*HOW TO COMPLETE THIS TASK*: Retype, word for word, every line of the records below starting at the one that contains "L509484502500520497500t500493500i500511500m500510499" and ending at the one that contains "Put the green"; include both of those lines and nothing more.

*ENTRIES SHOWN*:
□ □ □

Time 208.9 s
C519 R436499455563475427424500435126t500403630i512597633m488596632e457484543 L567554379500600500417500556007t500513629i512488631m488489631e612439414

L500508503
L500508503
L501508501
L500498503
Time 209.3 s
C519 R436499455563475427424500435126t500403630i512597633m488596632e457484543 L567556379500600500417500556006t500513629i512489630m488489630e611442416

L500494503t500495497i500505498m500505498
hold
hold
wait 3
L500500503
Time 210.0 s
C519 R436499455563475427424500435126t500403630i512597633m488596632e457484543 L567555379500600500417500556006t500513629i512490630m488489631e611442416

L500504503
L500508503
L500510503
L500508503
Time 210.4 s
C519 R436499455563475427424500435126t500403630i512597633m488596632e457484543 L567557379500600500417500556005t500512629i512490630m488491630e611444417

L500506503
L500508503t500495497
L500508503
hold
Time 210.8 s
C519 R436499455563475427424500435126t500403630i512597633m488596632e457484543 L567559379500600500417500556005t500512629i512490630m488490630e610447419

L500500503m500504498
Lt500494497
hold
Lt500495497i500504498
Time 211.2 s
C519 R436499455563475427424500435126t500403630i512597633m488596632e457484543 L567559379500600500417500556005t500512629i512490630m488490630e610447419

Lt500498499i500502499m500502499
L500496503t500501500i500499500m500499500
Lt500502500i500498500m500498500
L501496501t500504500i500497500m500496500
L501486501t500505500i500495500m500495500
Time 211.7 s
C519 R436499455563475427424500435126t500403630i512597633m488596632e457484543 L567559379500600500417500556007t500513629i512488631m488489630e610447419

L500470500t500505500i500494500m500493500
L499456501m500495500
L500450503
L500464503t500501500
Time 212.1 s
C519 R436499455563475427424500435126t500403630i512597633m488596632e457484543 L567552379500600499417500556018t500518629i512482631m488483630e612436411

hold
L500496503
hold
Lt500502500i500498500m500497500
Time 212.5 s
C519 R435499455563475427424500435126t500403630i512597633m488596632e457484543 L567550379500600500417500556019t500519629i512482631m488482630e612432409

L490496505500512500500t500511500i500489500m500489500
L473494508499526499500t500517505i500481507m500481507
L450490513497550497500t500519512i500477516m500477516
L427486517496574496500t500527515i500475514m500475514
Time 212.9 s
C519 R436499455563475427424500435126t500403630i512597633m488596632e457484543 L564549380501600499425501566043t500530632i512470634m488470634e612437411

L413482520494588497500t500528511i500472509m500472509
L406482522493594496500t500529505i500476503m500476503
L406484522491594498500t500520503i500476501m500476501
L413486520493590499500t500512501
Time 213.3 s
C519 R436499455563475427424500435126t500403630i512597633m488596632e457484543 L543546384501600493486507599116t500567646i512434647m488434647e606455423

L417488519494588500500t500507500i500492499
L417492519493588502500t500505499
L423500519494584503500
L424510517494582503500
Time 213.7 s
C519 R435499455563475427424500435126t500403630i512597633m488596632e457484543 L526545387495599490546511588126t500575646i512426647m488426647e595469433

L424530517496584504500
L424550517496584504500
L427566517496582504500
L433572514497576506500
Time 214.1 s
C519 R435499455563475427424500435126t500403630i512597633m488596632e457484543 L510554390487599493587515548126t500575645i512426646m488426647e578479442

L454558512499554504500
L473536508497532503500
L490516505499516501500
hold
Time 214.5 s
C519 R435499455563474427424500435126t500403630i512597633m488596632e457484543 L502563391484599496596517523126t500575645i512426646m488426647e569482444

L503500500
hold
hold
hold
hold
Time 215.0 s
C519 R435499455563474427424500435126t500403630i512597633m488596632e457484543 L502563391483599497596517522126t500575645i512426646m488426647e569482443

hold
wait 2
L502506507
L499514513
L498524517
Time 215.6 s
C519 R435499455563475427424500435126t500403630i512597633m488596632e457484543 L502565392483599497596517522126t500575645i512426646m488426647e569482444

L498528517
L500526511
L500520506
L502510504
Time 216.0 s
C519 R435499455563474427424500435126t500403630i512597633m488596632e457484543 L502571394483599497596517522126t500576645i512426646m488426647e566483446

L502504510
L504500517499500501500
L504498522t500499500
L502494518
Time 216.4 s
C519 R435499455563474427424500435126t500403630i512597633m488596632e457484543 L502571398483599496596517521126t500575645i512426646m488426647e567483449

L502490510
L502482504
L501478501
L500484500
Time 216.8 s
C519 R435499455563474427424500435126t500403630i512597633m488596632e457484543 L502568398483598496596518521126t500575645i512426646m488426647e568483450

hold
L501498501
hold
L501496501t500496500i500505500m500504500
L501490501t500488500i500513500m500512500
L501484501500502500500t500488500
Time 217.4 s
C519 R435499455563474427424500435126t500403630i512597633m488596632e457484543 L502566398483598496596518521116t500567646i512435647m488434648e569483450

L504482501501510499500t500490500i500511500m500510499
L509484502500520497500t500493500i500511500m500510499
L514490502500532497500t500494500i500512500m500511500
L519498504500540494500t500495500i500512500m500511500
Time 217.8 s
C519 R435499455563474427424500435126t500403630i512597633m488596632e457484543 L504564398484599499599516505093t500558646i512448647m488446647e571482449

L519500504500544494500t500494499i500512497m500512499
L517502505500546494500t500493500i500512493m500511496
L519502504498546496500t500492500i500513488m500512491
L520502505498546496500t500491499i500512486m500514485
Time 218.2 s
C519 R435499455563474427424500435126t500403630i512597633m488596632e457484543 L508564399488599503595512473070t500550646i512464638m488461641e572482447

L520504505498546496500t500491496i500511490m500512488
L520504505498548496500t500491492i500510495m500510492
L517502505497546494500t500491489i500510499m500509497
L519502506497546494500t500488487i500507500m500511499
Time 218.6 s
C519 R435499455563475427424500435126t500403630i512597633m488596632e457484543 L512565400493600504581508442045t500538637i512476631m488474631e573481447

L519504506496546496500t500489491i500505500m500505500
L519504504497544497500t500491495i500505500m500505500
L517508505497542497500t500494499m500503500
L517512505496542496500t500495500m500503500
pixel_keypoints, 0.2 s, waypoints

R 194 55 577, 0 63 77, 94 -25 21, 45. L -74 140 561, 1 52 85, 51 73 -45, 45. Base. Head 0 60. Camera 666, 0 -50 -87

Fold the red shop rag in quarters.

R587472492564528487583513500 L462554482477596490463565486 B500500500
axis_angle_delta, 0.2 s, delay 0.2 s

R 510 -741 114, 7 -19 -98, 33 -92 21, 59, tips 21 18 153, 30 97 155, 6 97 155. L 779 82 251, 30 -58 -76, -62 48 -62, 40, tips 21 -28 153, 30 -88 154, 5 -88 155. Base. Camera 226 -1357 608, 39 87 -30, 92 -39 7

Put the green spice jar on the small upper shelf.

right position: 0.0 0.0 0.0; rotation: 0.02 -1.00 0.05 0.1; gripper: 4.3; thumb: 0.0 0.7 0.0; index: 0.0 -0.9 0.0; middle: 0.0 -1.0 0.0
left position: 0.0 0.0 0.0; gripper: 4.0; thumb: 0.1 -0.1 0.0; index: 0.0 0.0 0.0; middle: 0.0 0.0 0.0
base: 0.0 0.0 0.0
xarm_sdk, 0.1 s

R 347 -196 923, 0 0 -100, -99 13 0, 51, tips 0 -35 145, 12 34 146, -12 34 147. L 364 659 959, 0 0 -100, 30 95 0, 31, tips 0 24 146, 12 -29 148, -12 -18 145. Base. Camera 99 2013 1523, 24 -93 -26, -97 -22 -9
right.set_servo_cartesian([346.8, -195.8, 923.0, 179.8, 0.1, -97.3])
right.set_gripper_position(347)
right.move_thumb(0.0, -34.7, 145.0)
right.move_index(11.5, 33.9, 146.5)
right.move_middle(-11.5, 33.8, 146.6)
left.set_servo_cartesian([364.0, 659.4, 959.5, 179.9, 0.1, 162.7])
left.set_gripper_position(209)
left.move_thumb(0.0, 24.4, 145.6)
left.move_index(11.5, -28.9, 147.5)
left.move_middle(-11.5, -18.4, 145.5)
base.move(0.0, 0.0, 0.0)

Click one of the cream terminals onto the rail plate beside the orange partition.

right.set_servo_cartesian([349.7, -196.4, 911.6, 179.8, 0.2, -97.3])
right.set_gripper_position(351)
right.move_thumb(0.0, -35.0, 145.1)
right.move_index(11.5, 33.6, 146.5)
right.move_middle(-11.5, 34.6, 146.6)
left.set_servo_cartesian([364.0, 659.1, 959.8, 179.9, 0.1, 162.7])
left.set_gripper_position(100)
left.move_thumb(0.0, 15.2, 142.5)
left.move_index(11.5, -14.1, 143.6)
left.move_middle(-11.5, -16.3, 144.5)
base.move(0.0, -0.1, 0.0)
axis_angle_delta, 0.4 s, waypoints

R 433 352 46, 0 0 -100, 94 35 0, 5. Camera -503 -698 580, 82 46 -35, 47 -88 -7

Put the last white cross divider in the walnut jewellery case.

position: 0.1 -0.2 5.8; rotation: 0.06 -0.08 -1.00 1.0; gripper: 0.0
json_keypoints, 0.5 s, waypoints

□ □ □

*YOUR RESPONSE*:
L509484502500520497500t500493500i500511500m500510499
L514490502500532497500t500494500i500512500m500511500
L519498504500540494500t500495500i500512500m500511500
Time 217.8 s
C519 R435499455563474427424500435126t500403630i512597633m488596632e457484543 L504564398484599499599516505093t500558646i512448647m488446647e571482449

L519500504500544494500t500494499i500512497m500512499
L517502505500546494500t500493500i500512493m500511496
L519502504498546496500t500492500i500513488m500512491
L520502505498546496500t500491499i500512486m500514485
Time 218.2 s
C519 R435499455563474427424500435126t500403630i512597633m488596632e457484543 L508564399488599503595512473070t500550646i512464638m488461641e572482447

L520504505498546496500t500491496i500511490m500512488
L520504505498548496500t500491492i500510495m500510492
L517502505497546494500t500491489i500510499m500509497
L519502506497546494500t500488487i500507500m500511499
Time 218.6 s
C519 R435499455563475427424500435126t500403630i512597633m488596632e457484543 L512565400493600504581508442045t500538637i512476631m488474631e573481447

L519504506496546496500t500489491i500505500m500505500
L519504504497544497500t500491495i500505500m500505500
L517508505497542497500t500494499m500503500
L517512505496542496500t500495500m500503500
pixel_keypoints, 0.2 s, waypoints

R 194 55 577, 0 63 77, 94 -25 21, 45. L -74 140 561, 1 52 85, 51 73 -45, 45. Base. Head 0 60. Camera 666, 0 -50 -87

Fold the red shop rag in quarters.

R587472492564528487583513500 L462554482477596490463565486 B500500500
axis_angle_delta, 0.2 s, delay 0.2 s

R 510 -741 114, 7 -19 -98, 33 -92 21, 59, tips 21 18 153, 30 97 155, 6 97 155. L 779 82 251, 30 -58 -76, -62 48 -62, 40, tips 21 -28 153, 30 -88 154, 5 -88 155. Base. Camera 226 -1357 608, 39 87 -30, 92 -39 7

Put the green spice jar on the small upper shelf.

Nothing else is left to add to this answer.